As he covers the same stories year after year, Frank struggles to keep alive something of his father, once Birmingham's favourite architect but whose buildings are now out of fashion and being torn down as he destroyed their Victorian predecessors.. People can only see what's on the outside - a perception shared by Phil, a former presenter on the programme, who went on to greater things but is afraid time has caught up with him.
These themes are brought together when Phil dies in a hit and run accident, and his old National Service friend, Michael, sitting on a park bench. Dipping back into the past and exploring Frank's relationship with his mother, who seemingly lives to be miserable, and Phil and Michael's past, "The News Where You Are" looks at erasure of the past - of buildings, memories, people, former lives - as both a creative and destructive force, and at memory as the counterpart to erasure. Frank's daughter Mo - who contributed some of the lighter moments in what is at times a very funny book - wants to be preserved as a fossil.
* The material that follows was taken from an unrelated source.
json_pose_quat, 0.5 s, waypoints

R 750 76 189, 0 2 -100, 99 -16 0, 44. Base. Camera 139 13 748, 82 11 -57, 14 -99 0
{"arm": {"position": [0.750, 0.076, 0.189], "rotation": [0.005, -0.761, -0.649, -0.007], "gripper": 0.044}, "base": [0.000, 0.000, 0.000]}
Better, says, Frank, to become dust.
Of all the characters in this book - the frightened star, the desperate joke-writer, Frank's driven father - the central one is the city of Birmingham, whose constant drive to erase, recreate and forget itself acts as a metaphor for all the rest. Not a great deal actually happens, at least not on the surface, but you need, as Frank is aware, to look beyond the surface.